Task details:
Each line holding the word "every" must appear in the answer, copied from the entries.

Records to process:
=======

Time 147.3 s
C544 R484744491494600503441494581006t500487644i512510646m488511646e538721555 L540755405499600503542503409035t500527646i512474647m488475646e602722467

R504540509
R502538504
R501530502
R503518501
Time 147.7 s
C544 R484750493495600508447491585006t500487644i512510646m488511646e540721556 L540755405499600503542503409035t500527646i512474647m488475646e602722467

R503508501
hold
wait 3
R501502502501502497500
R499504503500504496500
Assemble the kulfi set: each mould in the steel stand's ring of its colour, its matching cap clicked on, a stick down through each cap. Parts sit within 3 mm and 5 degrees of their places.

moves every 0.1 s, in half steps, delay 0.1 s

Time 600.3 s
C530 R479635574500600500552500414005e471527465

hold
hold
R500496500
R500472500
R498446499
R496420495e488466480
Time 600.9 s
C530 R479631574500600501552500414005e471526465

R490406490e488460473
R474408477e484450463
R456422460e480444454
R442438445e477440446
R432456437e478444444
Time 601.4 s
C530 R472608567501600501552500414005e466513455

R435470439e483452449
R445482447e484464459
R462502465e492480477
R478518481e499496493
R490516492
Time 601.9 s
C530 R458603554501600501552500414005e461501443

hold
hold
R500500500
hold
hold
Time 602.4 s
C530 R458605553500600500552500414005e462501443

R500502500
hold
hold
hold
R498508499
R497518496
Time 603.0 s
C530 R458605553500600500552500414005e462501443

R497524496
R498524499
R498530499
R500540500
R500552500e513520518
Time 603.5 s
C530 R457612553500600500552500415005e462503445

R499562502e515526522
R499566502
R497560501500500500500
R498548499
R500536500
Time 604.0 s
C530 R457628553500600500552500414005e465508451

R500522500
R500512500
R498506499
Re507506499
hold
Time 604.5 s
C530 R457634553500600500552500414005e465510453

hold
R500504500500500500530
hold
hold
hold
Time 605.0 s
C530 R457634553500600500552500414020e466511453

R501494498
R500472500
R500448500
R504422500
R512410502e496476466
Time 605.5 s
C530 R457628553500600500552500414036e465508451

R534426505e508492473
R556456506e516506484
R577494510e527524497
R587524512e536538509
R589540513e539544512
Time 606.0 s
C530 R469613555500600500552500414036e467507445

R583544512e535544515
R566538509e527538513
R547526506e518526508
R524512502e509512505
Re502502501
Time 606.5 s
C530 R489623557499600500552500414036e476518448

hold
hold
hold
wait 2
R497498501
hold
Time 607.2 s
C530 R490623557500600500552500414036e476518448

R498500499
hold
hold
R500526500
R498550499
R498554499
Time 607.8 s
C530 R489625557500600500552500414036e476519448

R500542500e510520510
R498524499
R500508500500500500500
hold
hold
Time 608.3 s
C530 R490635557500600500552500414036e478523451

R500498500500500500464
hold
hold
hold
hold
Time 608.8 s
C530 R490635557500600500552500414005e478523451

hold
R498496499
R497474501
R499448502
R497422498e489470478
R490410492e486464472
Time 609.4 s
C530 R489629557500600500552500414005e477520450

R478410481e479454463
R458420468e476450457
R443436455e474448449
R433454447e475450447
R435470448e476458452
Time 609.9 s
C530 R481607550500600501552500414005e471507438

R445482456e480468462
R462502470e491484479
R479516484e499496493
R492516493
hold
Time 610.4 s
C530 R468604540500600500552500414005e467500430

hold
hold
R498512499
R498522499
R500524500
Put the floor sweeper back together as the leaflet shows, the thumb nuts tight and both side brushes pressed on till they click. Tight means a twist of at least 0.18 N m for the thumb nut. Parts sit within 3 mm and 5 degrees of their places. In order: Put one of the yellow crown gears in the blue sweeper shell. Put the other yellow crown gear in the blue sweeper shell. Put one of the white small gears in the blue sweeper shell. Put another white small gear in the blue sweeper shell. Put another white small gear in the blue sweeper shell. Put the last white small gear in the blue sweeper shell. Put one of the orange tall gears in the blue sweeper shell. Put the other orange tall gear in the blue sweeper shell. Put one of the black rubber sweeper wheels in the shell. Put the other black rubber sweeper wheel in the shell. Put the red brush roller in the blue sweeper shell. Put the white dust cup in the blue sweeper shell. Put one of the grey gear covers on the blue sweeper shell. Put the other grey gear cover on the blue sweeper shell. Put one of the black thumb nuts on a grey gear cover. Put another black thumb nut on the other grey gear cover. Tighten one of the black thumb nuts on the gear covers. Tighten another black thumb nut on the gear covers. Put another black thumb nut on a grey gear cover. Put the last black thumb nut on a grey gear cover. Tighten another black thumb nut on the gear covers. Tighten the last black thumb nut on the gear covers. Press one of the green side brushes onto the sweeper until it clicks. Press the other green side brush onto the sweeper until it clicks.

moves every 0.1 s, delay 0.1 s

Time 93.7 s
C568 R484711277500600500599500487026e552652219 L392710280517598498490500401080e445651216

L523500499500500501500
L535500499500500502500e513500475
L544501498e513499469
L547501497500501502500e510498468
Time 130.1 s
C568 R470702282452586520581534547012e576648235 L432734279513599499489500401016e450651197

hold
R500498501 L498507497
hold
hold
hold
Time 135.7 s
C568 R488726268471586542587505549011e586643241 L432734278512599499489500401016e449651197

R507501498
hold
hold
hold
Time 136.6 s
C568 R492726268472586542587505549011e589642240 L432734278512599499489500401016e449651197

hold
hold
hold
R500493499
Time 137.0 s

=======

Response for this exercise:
moves every 0.1 s, in half steps, delay 0.1 s
moves every 0.1 s, delay 0.1 s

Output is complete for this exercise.